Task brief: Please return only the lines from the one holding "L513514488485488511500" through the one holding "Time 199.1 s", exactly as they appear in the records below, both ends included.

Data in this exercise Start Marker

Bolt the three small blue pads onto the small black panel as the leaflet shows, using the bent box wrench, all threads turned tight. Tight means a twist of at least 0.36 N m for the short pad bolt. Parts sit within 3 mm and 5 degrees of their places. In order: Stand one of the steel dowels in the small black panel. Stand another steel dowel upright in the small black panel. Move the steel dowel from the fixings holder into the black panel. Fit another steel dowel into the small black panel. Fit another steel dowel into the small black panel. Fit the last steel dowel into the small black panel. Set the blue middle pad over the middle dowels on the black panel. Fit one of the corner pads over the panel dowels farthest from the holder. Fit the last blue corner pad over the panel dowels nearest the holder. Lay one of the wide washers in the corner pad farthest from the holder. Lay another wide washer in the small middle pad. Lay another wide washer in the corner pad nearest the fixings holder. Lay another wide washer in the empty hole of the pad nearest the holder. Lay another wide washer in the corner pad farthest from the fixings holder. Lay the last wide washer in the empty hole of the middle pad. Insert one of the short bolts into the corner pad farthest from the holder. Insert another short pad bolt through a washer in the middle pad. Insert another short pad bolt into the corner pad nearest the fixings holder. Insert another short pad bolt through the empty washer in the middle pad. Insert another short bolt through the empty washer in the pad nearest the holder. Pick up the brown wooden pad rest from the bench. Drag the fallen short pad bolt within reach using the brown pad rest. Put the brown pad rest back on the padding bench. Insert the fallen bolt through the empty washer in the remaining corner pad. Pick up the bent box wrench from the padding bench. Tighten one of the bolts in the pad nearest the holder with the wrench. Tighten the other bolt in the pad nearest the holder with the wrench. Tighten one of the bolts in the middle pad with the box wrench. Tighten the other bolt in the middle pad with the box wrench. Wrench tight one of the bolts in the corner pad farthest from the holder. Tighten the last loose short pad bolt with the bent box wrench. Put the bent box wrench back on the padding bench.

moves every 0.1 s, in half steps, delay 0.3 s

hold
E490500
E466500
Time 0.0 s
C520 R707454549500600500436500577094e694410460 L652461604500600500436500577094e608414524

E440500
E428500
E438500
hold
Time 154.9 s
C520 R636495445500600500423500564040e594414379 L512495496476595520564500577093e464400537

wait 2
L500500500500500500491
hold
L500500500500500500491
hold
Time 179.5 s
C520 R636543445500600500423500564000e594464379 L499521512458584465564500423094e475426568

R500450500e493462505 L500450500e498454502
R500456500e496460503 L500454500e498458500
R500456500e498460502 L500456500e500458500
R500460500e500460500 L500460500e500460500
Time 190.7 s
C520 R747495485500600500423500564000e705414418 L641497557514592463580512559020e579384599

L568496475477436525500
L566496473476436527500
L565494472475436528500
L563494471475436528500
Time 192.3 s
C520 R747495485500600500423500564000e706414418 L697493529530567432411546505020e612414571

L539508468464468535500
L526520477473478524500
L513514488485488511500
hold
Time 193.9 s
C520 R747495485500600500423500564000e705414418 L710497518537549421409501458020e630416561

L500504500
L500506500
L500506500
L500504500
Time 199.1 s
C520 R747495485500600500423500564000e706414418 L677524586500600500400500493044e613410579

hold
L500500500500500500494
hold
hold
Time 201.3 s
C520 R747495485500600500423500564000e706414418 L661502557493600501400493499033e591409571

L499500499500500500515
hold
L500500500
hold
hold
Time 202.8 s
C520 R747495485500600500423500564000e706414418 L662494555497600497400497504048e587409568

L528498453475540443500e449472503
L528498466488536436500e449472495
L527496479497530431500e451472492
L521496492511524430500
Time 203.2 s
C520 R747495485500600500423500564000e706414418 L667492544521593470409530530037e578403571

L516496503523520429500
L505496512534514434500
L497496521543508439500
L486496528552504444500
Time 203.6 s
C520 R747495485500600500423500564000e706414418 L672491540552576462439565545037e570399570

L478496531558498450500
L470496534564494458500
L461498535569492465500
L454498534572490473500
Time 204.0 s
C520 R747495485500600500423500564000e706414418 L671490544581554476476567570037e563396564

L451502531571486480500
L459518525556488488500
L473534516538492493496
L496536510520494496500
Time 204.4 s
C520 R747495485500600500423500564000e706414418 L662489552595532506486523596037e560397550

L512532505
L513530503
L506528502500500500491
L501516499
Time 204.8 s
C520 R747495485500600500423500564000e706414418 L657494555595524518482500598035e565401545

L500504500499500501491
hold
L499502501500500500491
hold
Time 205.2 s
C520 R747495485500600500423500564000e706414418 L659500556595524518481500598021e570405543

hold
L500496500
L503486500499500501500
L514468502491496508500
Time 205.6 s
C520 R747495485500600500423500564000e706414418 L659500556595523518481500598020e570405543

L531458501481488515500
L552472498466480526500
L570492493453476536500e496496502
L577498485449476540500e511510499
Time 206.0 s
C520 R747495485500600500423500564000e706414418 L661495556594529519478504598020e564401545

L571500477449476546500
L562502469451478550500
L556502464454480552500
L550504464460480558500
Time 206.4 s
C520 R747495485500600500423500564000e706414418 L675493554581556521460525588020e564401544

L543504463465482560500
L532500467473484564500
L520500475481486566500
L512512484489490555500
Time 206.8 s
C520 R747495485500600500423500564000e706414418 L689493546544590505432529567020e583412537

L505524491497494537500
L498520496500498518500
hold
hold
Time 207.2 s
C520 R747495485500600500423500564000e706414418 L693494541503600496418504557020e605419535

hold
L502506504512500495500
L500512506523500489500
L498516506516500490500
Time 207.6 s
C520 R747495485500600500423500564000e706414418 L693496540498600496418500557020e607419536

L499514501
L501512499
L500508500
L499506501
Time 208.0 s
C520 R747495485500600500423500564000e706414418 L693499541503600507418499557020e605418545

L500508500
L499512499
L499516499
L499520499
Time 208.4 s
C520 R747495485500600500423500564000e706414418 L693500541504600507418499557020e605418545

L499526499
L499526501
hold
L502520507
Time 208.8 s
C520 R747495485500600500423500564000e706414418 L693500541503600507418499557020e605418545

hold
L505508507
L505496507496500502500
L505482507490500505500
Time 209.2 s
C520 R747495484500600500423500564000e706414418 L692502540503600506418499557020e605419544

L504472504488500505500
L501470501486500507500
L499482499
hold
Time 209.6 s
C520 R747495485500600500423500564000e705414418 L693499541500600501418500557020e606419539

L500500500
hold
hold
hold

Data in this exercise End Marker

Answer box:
L513514488485488511500
hold
Time 193.9 s
C520 R747495485500600500423500564000e705414418 L710497518537549421409501458020e630416561

L500504500
L500506500
L500506500
L500504500
Time 199.1 s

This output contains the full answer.